In some embodiments, the feature extraction module 203 may be further configured to perform RGB channel separation on the effective image area, extract RGB image data of red, green and blue channels respectively, perform statistical calculation on the RGB image data of each channel, extract color features of the effective image area as target image features, where the color features include at least one of a number of colors and a distribution ratio thereof, a dispersion degree of the colors, color uniformity, brightness, an average color and a main color, and/or calculate a gray co-occurrence matrix of the effective image area, extract texture features of the effective image area as target image features, where the texture features include at least one of contrast, correlation, entropy and uniformity, and/or perform contour analysis on the effective image area to obtain geometric features of the effective image area including at least one of a shape, a size and a surface area, and/or perform spectral analysis on the effective image area to obtain spectral features of the effective image area as target image features, where the spectral features include at least one of a reflectance, a refraction and an absorption.

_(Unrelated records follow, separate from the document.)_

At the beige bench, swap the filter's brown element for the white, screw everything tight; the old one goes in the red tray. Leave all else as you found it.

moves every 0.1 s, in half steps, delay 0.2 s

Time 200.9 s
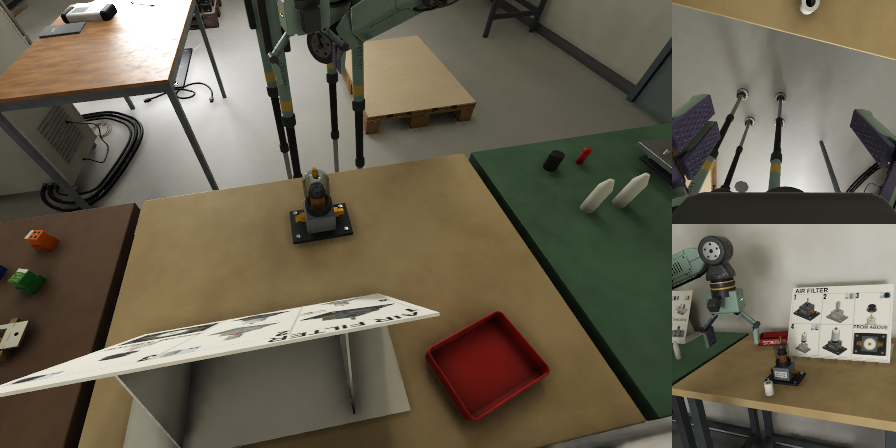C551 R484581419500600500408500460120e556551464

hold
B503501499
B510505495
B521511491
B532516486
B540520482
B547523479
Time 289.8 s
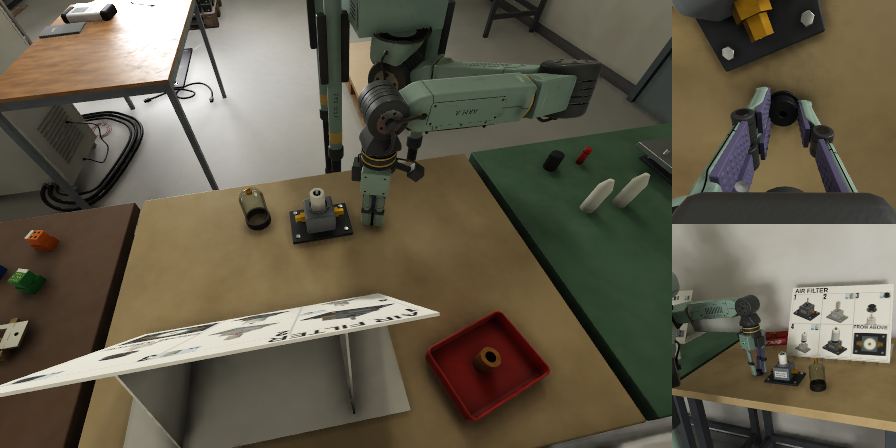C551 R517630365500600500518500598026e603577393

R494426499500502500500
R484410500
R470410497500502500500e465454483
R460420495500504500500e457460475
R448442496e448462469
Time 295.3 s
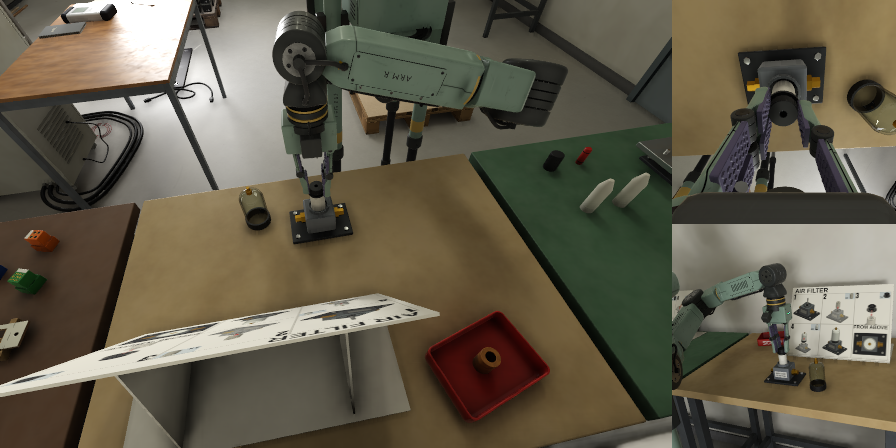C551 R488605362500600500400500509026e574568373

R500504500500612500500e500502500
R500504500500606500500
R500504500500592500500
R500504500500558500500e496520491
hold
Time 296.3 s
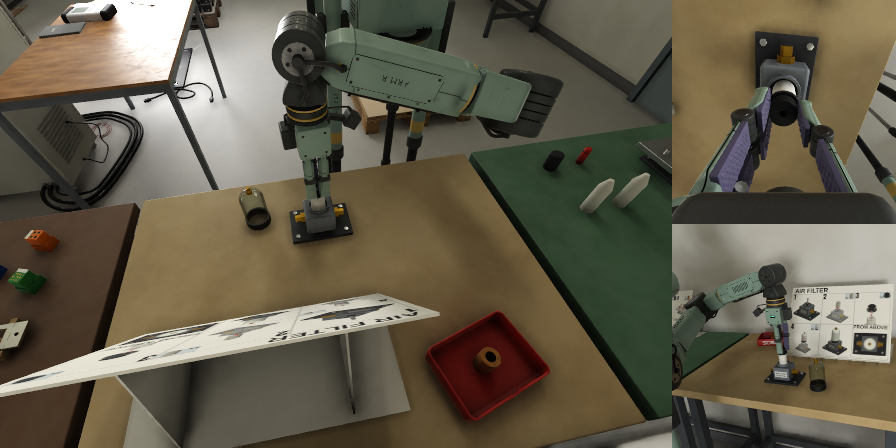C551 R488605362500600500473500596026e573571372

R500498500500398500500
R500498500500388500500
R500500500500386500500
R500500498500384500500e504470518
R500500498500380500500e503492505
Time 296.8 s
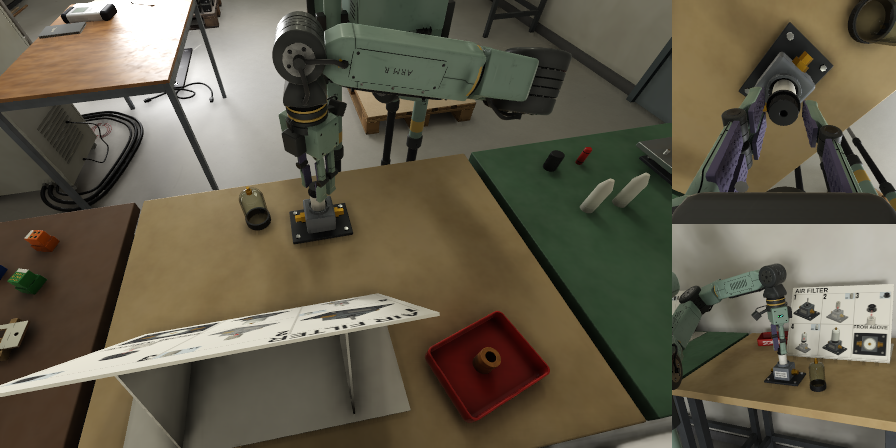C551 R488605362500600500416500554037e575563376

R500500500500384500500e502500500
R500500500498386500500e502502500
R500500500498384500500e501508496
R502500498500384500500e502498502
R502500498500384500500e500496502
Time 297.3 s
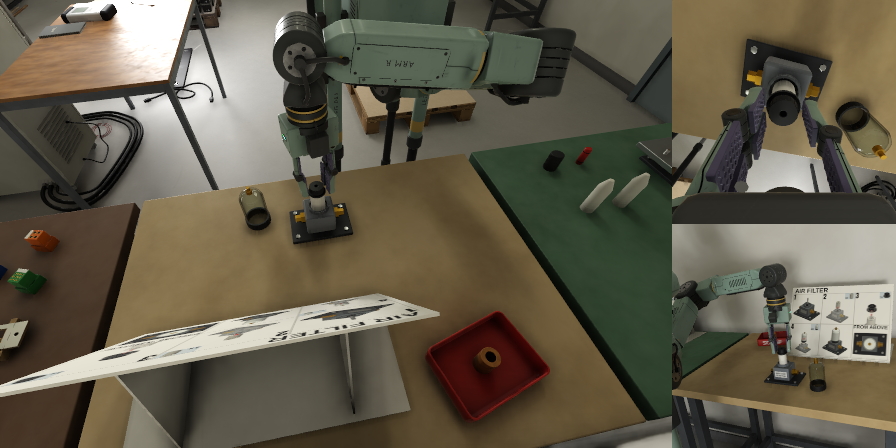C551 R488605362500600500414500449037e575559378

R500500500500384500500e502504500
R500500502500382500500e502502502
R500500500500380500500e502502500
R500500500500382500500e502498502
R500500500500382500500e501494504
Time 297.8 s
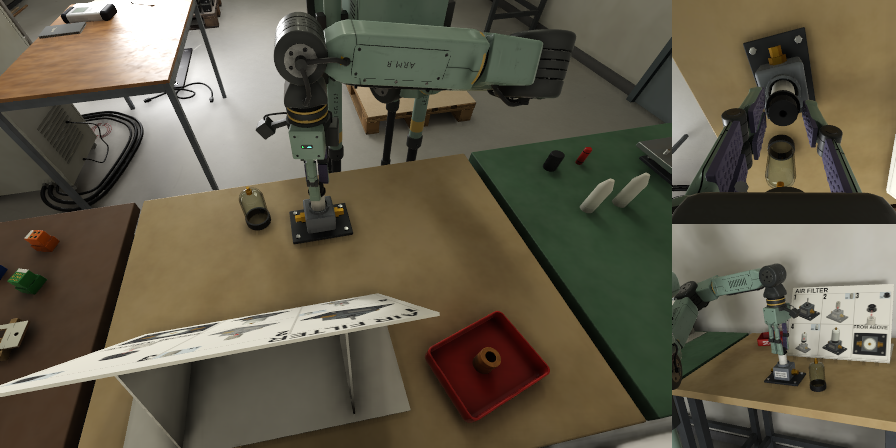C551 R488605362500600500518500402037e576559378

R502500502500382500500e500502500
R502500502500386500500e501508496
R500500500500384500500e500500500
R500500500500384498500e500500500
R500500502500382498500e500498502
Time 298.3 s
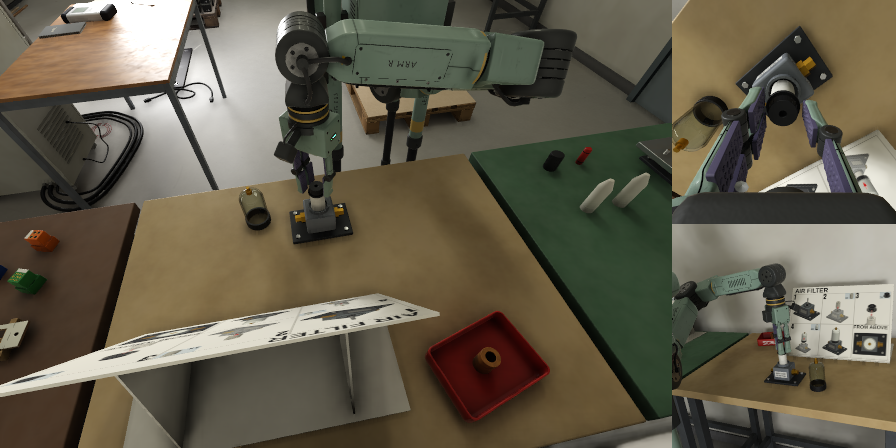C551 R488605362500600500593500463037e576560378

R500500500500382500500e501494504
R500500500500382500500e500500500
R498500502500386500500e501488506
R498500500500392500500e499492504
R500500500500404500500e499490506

In some embodiments, extracting the target image features of the active image region may include both of the above-described approaches, such that the target image features may include at least two of color features, texture features, geometric features, and spectral features. Therefore, at least two of the color features, texture features, geometric features and spectral features of the litchi can be fused together, and the accuracy of the litchi sorting result can be further improved through a multilayer feature fusion technology.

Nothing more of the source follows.